Phrased another way, Leloudis in essence stated that race and partisanship are so intertwined in North Carolina that black North Carolina voters are bound to have their constitutional rights violated as a result of voters choosing a majority of Republicans to control the General Assembly.
Legislative defendants have written to the court that Leloudis' report offers no relevant evidence concerning 2021 election maps or the redistricting process.
“In preparing his report, Dr. Leloudis did not speak to any current or former member of the General Assembly," wrote the legislative defendants. "Nor did Dr. Leloudis review or listen to any hearing of the Senate or House Redistricting Commission. As a result, Dr. Leloudis offers no opinions regarding any specific district passed by the General Assembly in 2021. Rather, the report surveys broad swaths of racial history in North Carolina and the United States going back to the Civil War. Much of the report is historically accurate, some of it is exaggerated, some of it is incorrect, but the Court need not parse the report topic by topic, because it is all irrelevant.”
Moon Duchin, math professor at Tufts University, examined the enacted maps through the lens of partisan fairness and racial vote dilution.
Duchin claimed the enacted maps “exhibit and entrench partisan skew" and “dilute racial opportunity to elect candidates of choice.”
Duchin seemed to argue that maps favoring Republicans on a partisan basis are equal to racial gerrymandering.
Legislative defendants will soon make their case that the three maps in question — N.C. House, N.C. Senate, and Congress — are constitutional.
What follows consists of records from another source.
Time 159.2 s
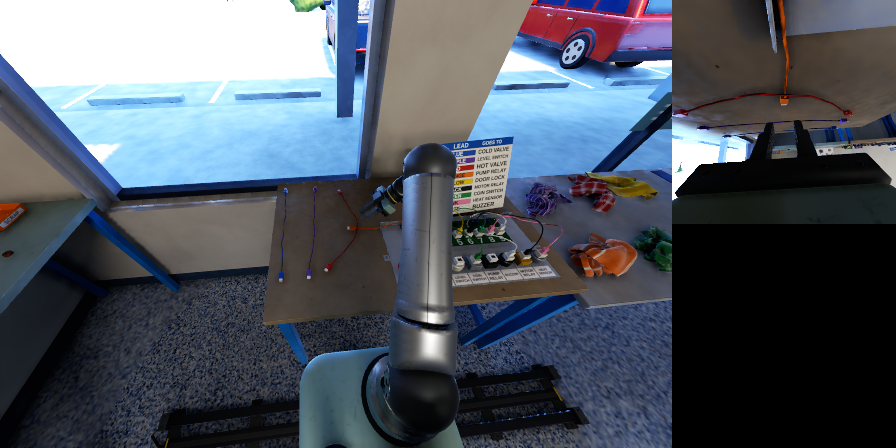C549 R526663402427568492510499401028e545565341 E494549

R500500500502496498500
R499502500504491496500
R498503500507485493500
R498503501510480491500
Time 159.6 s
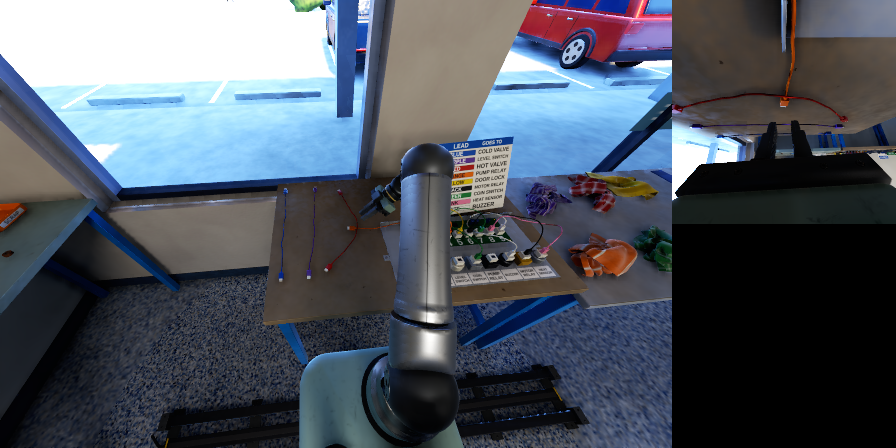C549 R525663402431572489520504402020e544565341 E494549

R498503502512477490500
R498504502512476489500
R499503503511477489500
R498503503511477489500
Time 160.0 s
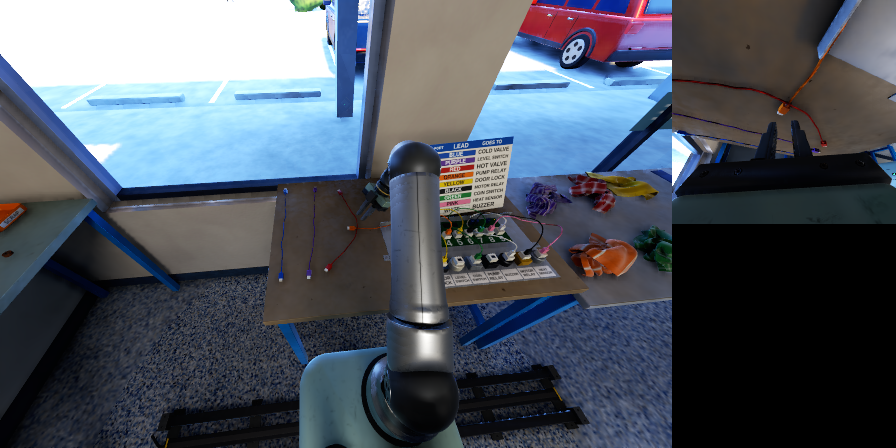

As noted in their written submissions to the court, the legislative defendants will argue "If the 2021 Plans are unconstitutionally partisan, then no plan in State history has ever been constitutional.”
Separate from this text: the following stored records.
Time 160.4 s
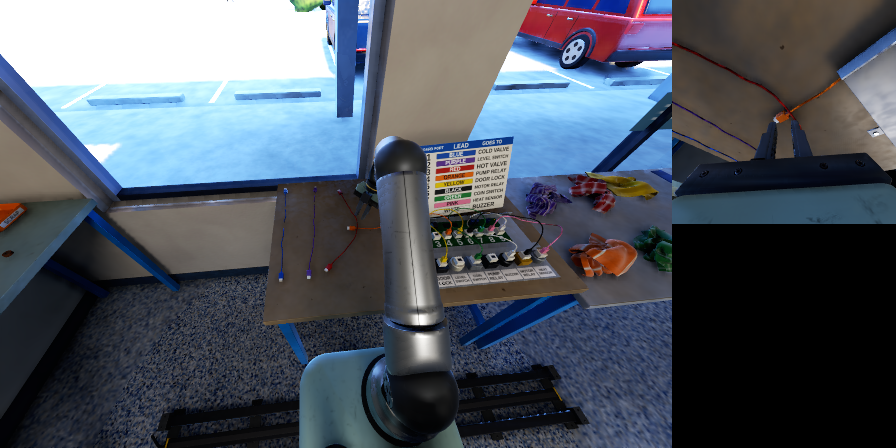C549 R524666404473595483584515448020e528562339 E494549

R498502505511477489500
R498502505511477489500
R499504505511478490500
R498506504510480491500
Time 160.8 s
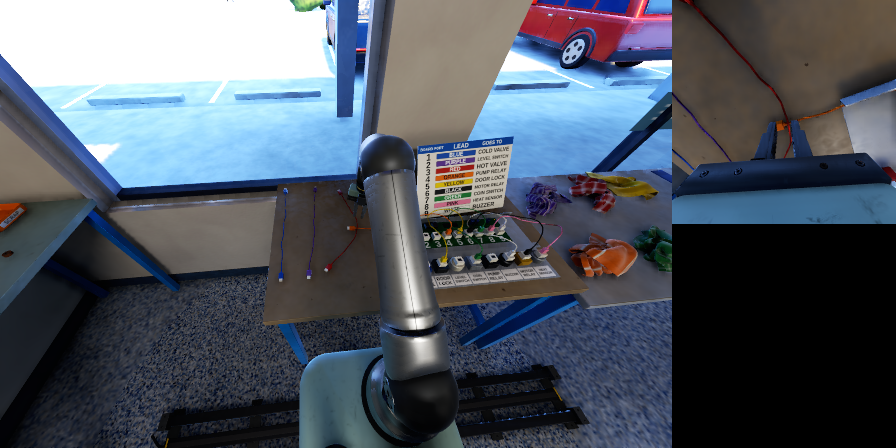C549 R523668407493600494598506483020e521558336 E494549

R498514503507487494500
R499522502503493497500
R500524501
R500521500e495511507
Legislative defendants argue to the court that claims of partisan gerrymandering are ultimately political questions and North Carolina courts lack jurisdiction over political questions. They will ask the three-judge panel to find claims of political gerrymandering as nonjusticiable, just as the U.S. Supreme Court did on the same question in the federal courts.
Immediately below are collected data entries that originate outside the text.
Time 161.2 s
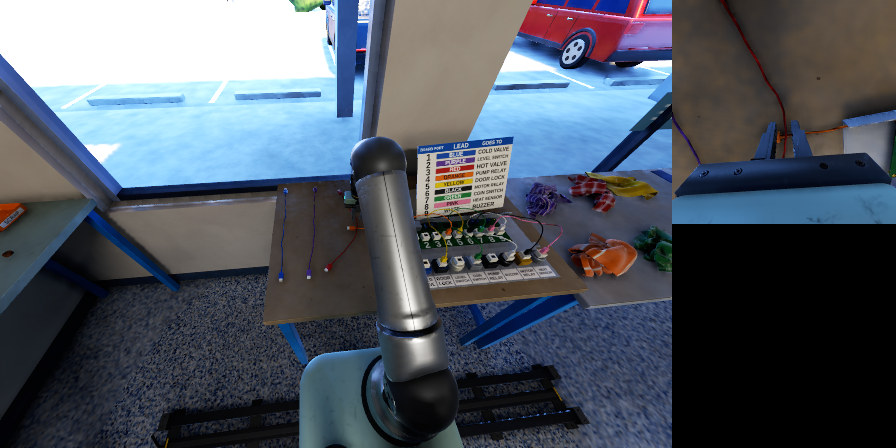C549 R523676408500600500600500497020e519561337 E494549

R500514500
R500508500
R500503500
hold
Defendants argue that the provisions in the state constitution cited by the plaintiffs attempt to apply individual protections for “free elections, speech, assembly, and equal protection to a collective political group."
Legislative defendants will further argue that left-leaning plaintiffs are advocating for proportional representation based on statewide election results.
“Plaintiffs’ assertion is that the alleged inability of the Democratic Party to obtain a majority of seats when it wins the majority of votes is problematic."
"But there is no right to proportionality," the defendants add. "Although Plaintiffs play clever semantic games with the word 'proportional,' they all bypass the simple problem that there is nothing legally problematic with a state of affairs where statewide vote totals are not matched in the composition of a legislative body elected from single-member, geographic-based districts."
“Ultimately, Plaintiffs’ claims are affirmatively troubling because, in asking this Court to enforce their partisan preferences, they are actually asking to codify favoritism for the Democratic Party into the State Constitution," the legislative defendants argue. "For more than 100 years the Democratic Party controlled the redistricting process and drew district lines to serve its partisan goals. However unsavory this may have been, at least the Democratic Party could claim a majority of the General Assembly, the traditional basis for claiming the benefits of a redistricting process.”
The legislature will also argue that claims of racial discrimination are without merit.
“The General Assembly did not consider racial data in the redistricting, and it is not a violation of the State Constitution to avoid discriminating on the basis of race. “
Closing arguments are slated for Thursday with a verdict from the 3-judge panel to come by January 11.